Group Leader: Murray Hicks
- Braided systems tend to have multiple pathways of adjustment, including bed roughness, local slope adjustments, braiding intensity, lateral shifts, etc. From a modelling perspective, how do we develop rational criteria to estimate which pathway a river is likely to take, and simulate essential feedbacks among these?
- Better understanding of the effects of (in-reach and external) bed-material supply on braiding morphodynamics.
- Better understanding the medium-long term (50-100 year) morphodynamics of braided channels – to better understand current processes as well as for prediction of future channel behaviour.
- Understanding the morphodynamic behaviour of the active braid belt –better understanding of the active belt dynamics is needed to manage the boundaries between humans and braided rivers. Example issues: avulsion precursors and prediction; braid-belt erosion and active-belt migration.
- Braided network morphological evolution at base flows. Anecdotal observations that side-braids become disconnected from main braid network during extended periods of base flow, thus reducing braiding index and changing habitat. This links with recent progress in the numerical modelling of diffluences, and may also relate to surface-water / ground-water interactions.
- Braided river mouth morphodynamic behaviour. Many New Zealand braided rivers enter the sea on wave-dominated coasts, and the mouth morphology typically has an elongated lagoon (“Hapua”) fronted by a gravel barrier with a narrow and very dynamic outlet channel. The outlet channel is vulnerable to closure by wave-deposited gravel, particularly at low river flows. Extended mouth closure events can impact on fish migration, therefore “mouth maintenance” flows are important issues when setting water extraction limits from these rivers (and may over-ride minimum flows for in-stream habitat). The problem is to predict these, since both river and coastal processes are involved.
- We require better measures of the type of morphological change caused by vegetation and also better understanding of the main processes and thresholds involved with this interaction. Science questions include:
(i) What is the morphodynamic signature of vegetation, and how does it depend on the types and distribution of vegetation present?

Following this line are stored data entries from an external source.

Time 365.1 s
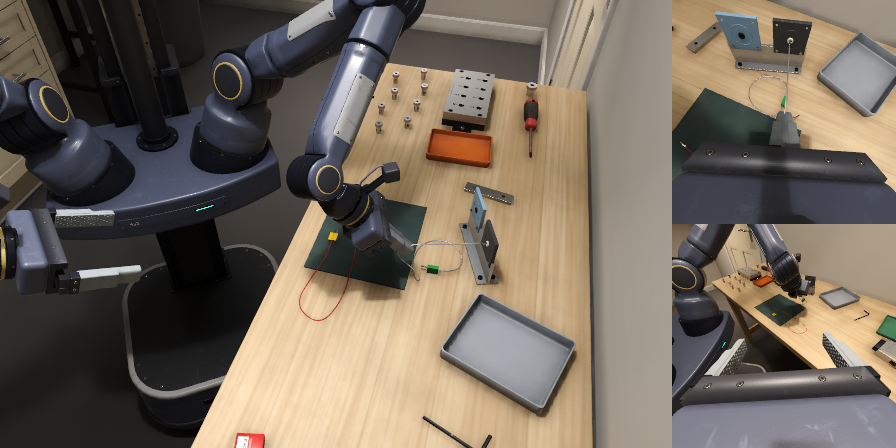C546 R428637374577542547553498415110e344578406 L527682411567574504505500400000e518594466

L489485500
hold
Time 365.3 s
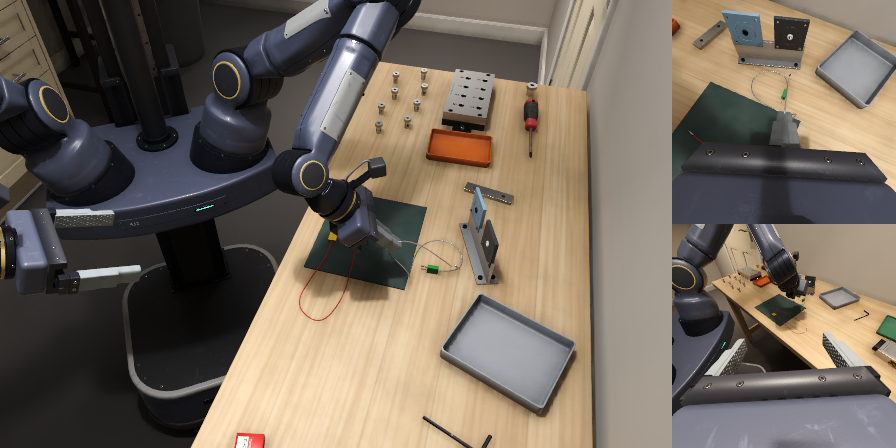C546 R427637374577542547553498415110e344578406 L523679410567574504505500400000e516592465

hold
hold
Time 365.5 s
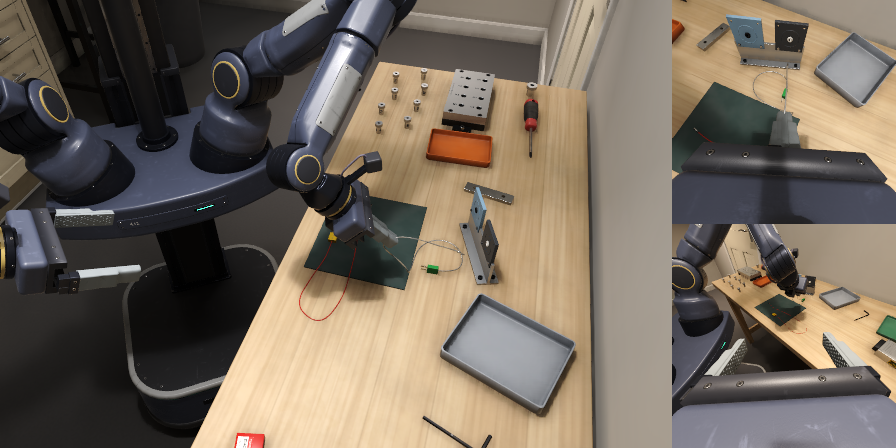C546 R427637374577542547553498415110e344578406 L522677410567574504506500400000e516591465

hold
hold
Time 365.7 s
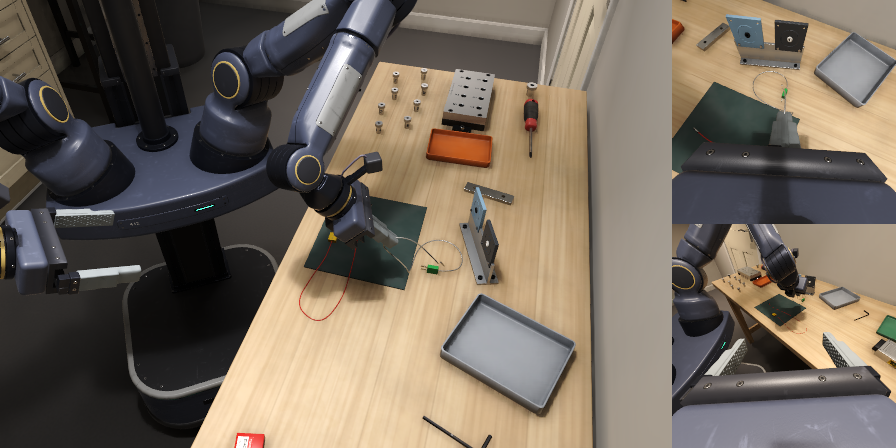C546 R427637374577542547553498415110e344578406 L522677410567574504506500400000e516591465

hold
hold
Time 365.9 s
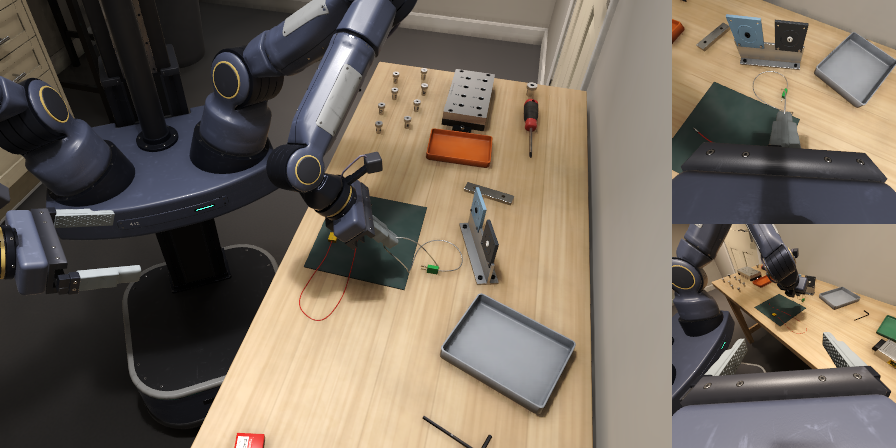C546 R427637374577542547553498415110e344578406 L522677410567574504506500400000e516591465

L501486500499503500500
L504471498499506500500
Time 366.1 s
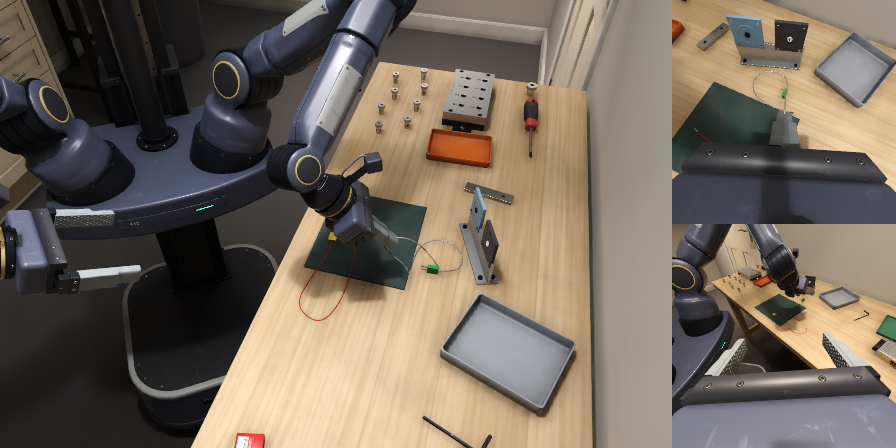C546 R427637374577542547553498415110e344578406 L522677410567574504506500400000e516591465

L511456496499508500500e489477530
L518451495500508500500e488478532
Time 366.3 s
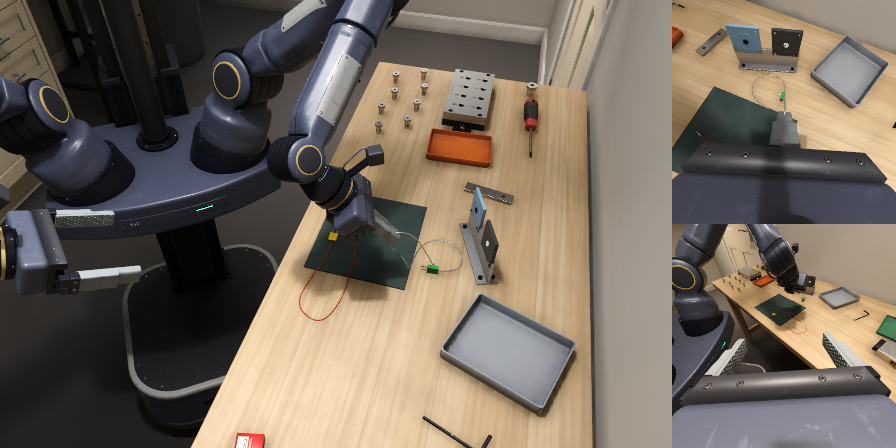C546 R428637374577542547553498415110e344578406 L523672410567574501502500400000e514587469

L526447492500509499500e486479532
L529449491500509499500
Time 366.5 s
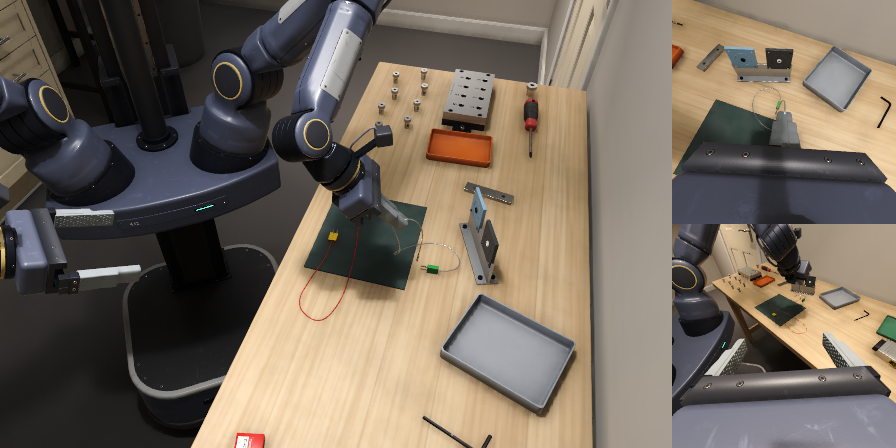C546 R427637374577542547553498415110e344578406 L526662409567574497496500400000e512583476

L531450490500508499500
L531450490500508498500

(ii) What physical properties of vegetation matter for morphodynamics?
(iii) What process do most of the work removing braidplain vegetation (e.g. bank erosion and lateral migration, surface scour, current drag, abrasion) and how does this relate to species and life-stage?

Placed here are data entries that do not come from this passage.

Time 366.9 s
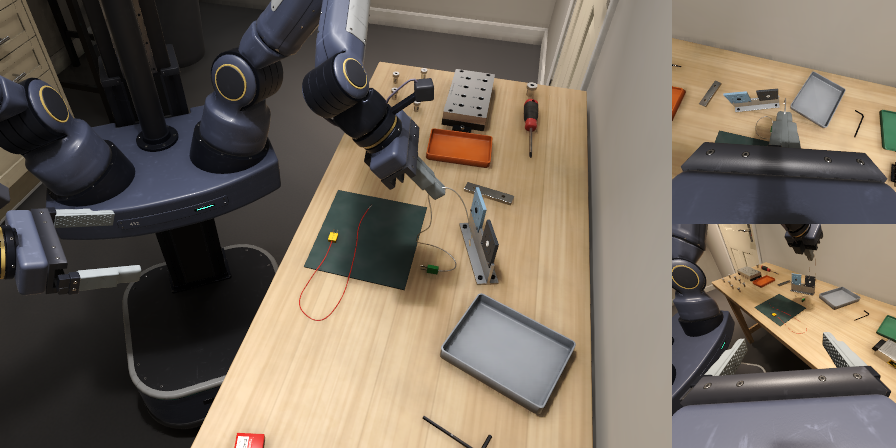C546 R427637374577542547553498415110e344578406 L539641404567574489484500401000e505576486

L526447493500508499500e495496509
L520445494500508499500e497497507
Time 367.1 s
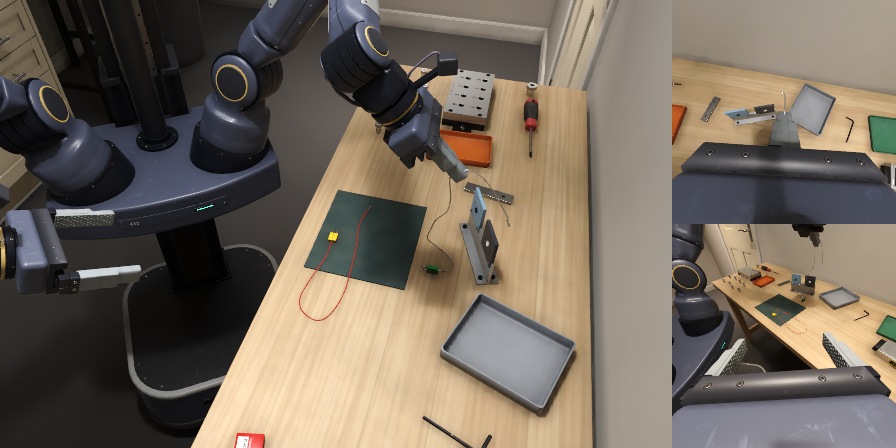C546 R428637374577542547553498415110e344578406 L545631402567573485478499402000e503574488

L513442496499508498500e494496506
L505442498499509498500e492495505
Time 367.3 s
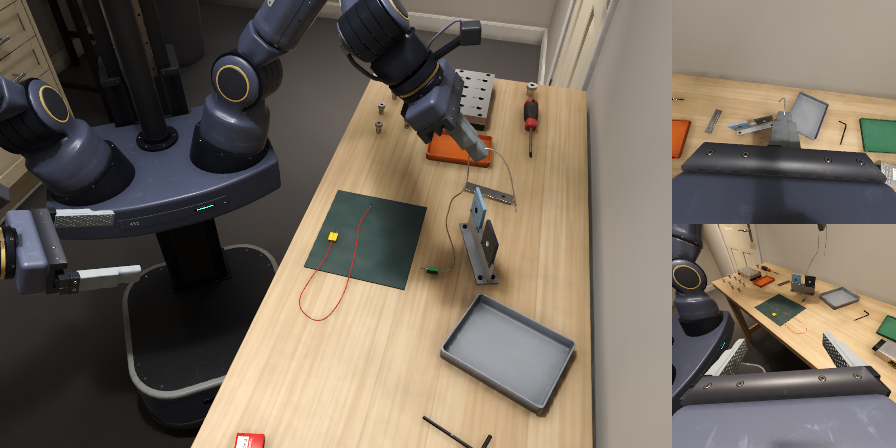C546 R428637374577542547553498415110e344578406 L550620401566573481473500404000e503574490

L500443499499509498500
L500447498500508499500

(iv) What hydraulic thresholds (e.g. shear stress) apply for given species and life stages, and how these relate to total discharge?
(v) How important is suspended sediment in the feedback between vegetation growth and morphological change?
(vi) How is braiding influenced by the effects of vegetation on bed-material availability?
(i)-(v) are all ingredients for morphodynamic models that seek to simulate braidplain morphologic evolution due to the individual or combined effects of flow regime change, dams, and vegetation invasion.
- What causes variation in vegetation cover in braided rivers? Vegetation cover varies greatly in braided rivers (e.g., from bar braided to island-braided configuration). The question is: how much vegetation, if any, do we expect for a given river and reach?
- Recruitment processes. This is controlled both by local conditions (access to groundwater, moisture) and external factors (climate, hydrological regime). It helps explain why some rivers are more prone than others to vegetation encroachment.
- The influence of riparian vegetation on meso-scale braided river topography and consequent effects on habitat. Examples: (i) the aggregate role of riparian vegetation on the form, elevation distribution and habitat structure of braided rivers. This would allow papers that go beyond a single habitat type and a local (albeit large) patch of vegetation).
- Improved understanding of the space-time disturbance frequency of braided river bed habitat, and identification of the optimum disturbance frequency for biota endemic to braided rivers. This pursues the idea that optimal braided river habitat and refugia occur in the less active areas of braidplain. It also relates to the characteristic morphologies that occur in variously active areas of braidplain (e.g. less active areas can evolve dendritic drainage networks). The application is towards defining, within a regulated regime, the minimum frequency of small floods to maintain substrate quality and so benthic habitat quality. This links also with changes in riverbed vegetation patterns under regulated flow regimes.
- Relationships between benthic habitat quality, surficial bed flushing of periphyton and fine sediment, general bed mobilisation, and water discharge. Ecologists in New Zealand tend to use multiples of the median discharge as an index flow for these processes (e.g. 3XQ50) – because it is easily done, but the connection with hydraulic parameters and thresholds (e.g. shear stress and threshold stress to scour periphyton and entrain bed material) is not well substantiated – so the reliability of such flow-based indices is questionable. This needs to be sorted one way or the other.
- What are the relative roles in braided river ecosystems of (i) spatial (ii) ‘hydrologic’ (induced by variation in discharge), and (iii) ‘autogenic’ (associated with internal morphologic change) variability?
- Do braided rivers and their associated ecosystems co-evolve?
- The effect of surface-water / ground-water exchanges on aquatic habitat patchiness, community diversity, and ecological potential. This is a key issue stemming from human pressure on water use.